I was talking with a co-worker recently about data visualization, and he showed me a site he ran across with the latest and greatest in Graphing. D3 (Data Driven Documents) has some pretty amazing ways to chart data – check out the gallery of examples here.
In playing around with these charts, this looks to be quite a step up from Google Visualization charts. The JavaScript coding to load the charts looks pretty similar to Googles approach, so it should be pretty easy to migrate to this new D3 library.
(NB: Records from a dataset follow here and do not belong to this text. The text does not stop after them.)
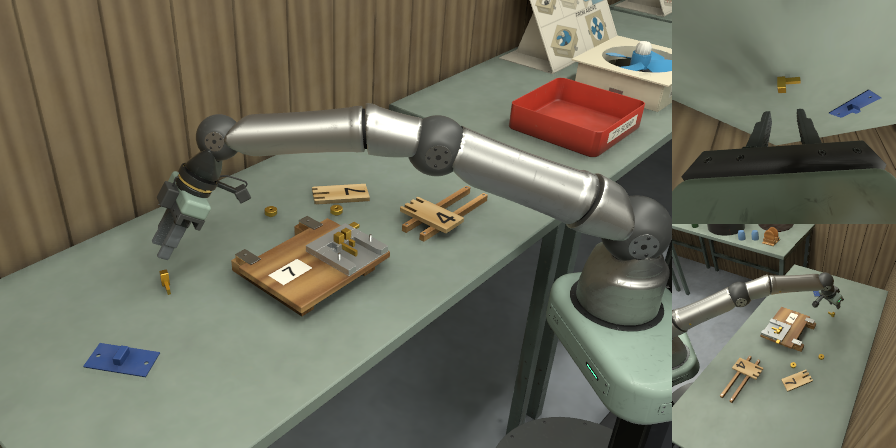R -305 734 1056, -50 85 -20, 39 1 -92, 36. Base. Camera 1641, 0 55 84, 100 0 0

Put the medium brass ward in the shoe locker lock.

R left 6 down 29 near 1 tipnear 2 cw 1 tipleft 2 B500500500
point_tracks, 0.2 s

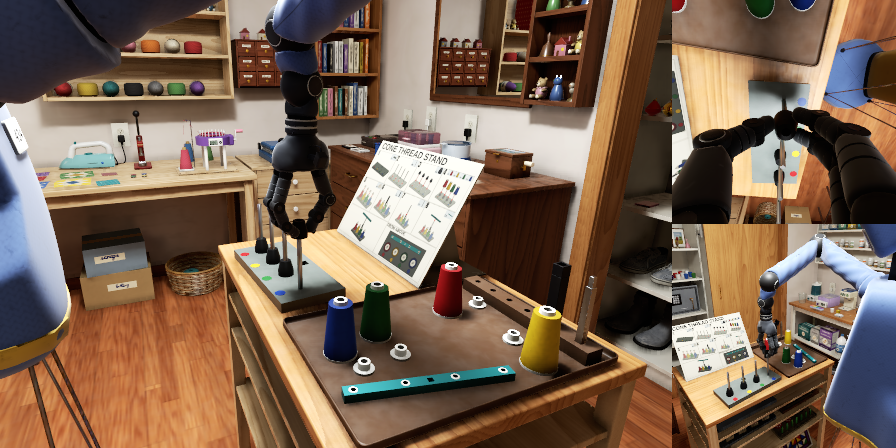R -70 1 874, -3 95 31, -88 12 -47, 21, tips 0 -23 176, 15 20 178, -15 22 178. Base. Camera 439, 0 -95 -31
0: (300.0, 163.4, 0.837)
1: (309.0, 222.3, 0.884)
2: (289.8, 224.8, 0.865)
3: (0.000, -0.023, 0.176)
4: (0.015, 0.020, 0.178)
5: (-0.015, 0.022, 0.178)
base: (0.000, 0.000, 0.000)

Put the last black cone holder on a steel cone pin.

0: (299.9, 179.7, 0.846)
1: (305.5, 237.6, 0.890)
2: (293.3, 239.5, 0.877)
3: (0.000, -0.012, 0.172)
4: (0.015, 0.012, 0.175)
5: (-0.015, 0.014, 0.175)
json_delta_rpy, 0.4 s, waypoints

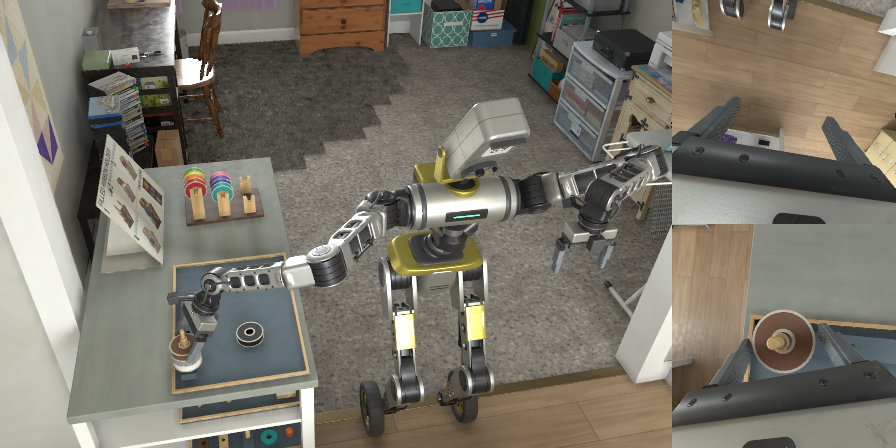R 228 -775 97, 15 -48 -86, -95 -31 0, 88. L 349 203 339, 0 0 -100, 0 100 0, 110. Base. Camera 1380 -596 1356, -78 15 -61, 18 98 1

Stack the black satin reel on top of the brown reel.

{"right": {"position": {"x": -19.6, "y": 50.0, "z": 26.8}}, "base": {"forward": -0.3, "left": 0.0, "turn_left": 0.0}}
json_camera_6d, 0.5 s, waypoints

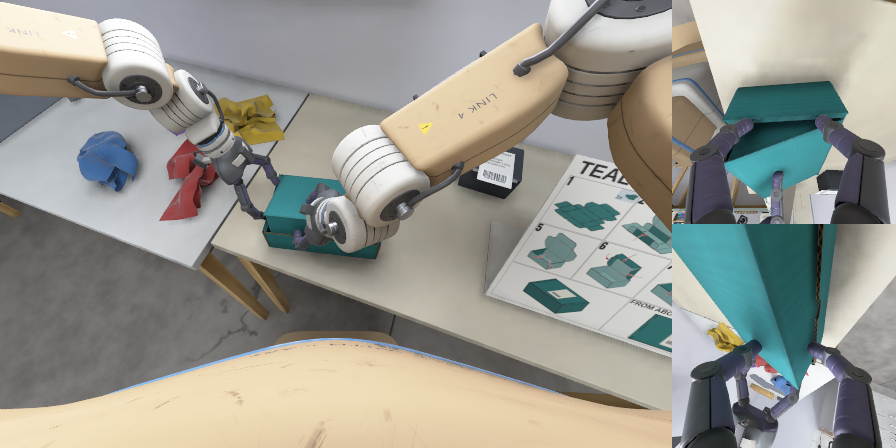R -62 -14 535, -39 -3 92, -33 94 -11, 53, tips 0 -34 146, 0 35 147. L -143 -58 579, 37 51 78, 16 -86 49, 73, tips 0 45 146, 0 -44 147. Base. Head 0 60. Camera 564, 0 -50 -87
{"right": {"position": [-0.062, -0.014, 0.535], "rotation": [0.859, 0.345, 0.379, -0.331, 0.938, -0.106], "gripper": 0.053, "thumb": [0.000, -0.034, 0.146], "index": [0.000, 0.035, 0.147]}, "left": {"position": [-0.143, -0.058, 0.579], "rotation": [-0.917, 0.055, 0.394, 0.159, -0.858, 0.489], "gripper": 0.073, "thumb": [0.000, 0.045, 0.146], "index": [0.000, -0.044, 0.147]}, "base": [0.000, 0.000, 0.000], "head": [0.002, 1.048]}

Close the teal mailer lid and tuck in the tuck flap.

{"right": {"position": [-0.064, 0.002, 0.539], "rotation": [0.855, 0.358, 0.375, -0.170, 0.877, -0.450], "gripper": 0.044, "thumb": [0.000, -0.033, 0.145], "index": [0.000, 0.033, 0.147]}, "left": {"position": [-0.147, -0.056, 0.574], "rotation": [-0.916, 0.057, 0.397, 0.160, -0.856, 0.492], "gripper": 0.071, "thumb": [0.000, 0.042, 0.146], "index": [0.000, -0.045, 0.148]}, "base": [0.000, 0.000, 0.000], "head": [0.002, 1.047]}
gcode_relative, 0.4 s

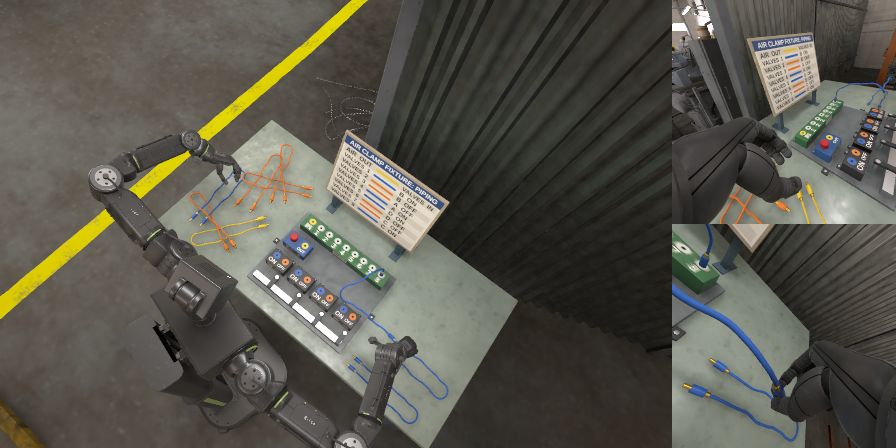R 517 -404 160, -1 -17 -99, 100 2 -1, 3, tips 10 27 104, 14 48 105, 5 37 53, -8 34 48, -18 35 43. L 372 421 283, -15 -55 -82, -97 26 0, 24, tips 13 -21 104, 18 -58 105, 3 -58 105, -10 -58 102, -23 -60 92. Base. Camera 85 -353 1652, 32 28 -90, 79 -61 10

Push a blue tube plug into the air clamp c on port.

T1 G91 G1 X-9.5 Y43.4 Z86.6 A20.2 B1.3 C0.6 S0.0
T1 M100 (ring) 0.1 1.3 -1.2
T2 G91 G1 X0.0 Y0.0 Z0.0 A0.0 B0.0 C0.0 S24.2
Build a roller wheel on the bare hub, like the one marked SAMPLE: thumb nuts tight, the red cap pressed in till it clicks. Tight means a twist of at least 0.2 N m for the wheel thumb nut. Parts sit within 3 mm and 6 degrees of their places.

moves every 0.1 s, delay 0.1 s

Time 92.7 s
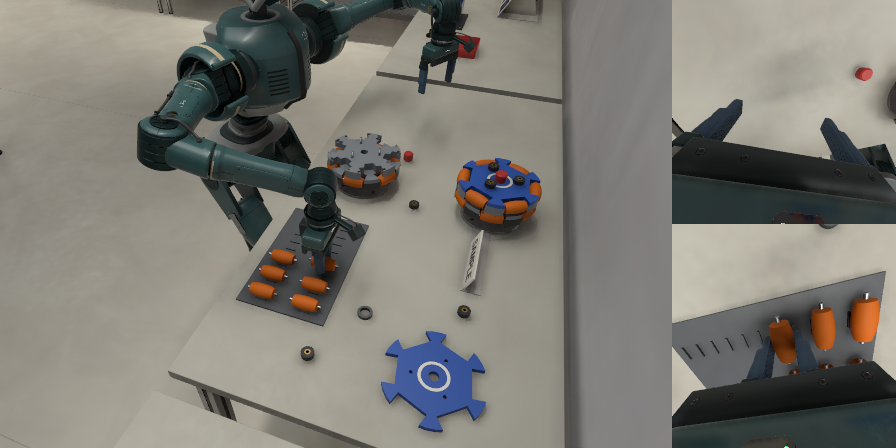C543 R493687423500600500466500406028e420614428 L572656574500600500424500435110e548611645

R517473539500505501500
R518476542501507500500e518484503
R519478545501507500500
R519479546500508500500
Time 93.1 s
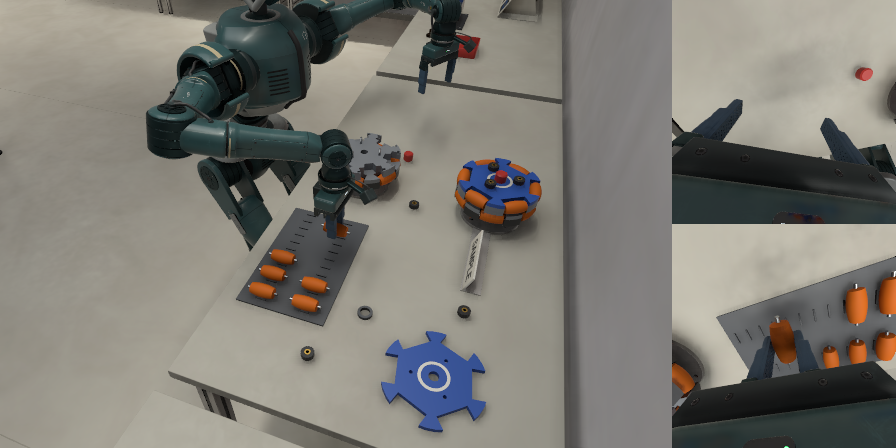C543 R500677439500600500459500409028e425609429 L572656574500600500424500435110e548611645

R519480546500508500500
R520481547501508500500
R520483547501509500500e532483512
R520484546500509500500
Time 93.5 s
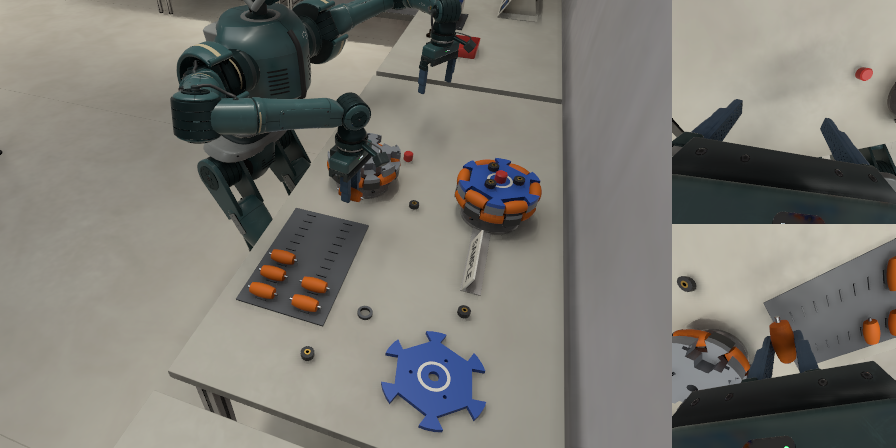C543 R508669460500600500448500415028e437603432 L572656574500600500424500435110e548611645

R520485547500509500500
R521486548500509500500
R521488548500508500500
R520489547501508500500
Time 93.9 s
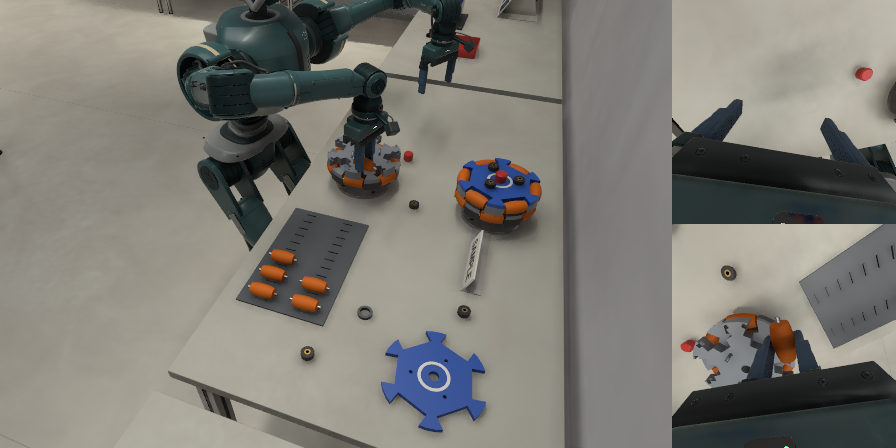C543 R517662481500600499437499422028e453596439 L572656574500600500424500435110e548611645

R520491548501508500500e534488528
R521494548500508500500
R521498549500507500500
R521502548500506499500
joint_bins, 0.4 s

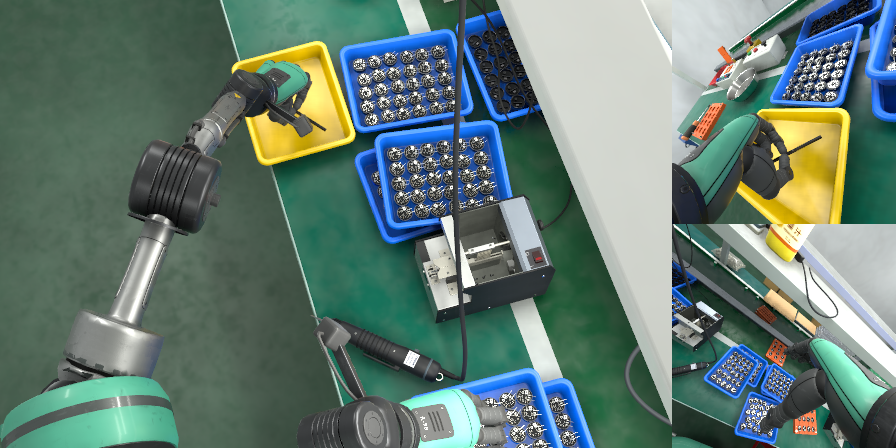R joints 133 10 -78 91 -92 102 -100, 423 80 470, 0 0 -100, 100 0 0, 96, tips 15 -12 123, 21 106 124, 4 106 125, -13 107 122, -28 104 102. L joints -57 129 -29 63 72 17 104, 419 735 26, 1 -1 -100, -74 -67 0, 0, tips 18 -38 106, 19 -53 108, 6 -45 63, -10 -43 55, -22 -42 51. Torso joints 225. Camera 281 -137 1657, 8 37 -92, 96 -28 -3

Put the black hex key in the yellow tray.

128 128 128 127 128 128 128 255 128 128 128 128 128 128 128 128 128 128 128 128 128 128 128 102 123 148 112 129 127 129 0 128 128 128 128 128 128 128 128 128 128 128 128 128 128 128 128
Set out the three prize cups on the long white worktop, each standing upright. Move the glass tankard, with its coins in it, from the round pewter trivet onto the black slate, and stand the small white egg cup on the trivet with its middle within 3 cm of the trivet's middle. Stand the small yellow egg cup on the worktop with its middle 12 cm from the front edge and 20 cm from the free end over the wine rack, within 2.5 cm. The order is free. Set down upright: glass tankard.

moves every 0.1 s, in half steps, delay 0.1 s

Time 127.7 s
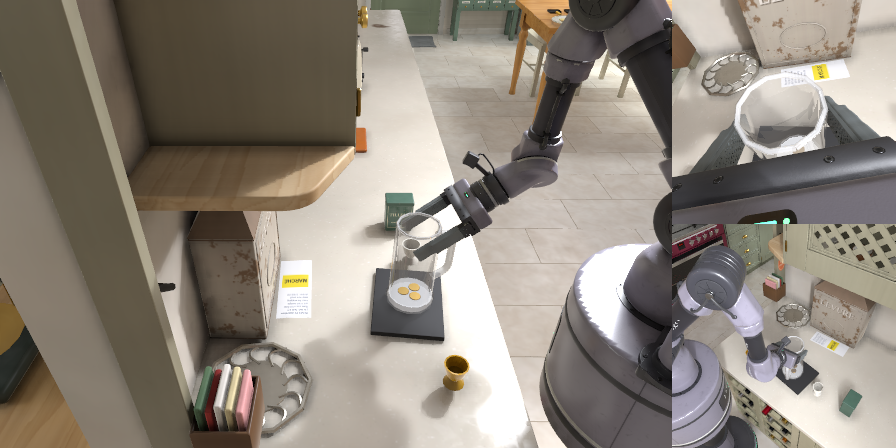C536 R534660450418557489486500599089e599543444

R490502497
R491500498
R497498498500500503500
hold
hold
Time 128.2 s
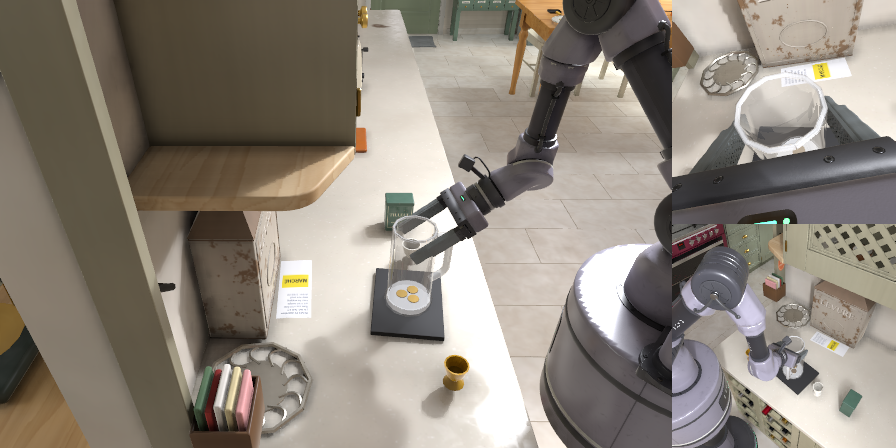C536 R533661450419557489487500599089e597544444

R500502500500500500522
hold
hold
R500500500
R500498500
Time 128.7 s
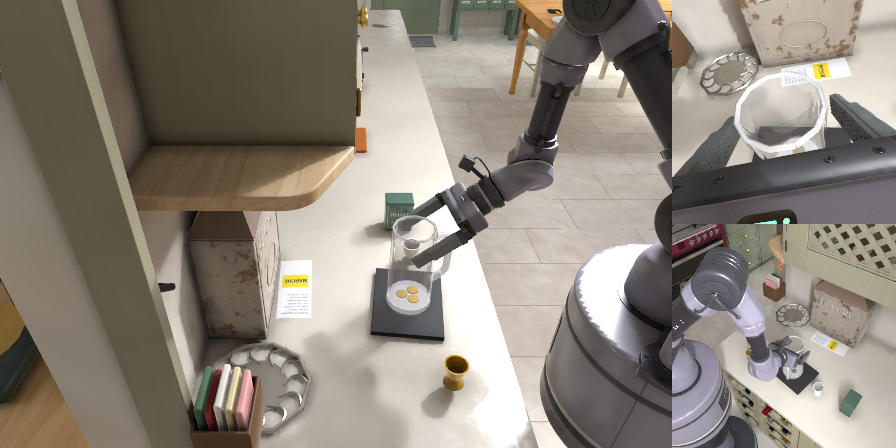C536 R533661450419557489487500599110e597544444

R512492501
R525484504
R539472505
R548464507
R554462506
One drawback to both D3 and Google Visualization charts is that they are JavaScript based, so they only run in a browser. I am still looking for a decent solution for emailing charts. While there are a few paid libraries that will render images, I still haven’t a library to replace the Google Image Charts that Google officially deprecated in 2012. Google Image charts still work, but Google may pull the plug on those at any time. One final note regarding emailing charts – to date I have been able to skirt the issue, because when I want to send an email with a chart – the better approach is to send an email telling the recipient to log in and view the data on their website. This has the advantage of driving traffic to your website, and easily capturing info as to if your recipient actually viewed the chart. So maybe it is just a bad practice to embed full data visualizations in emails.
With all the expansion of data we have seen over the last few years, its nice to see display technologies keeping up. Now the hard part is in trying to figure out which kind of chart to use when displaying data – perhaps we have too many options.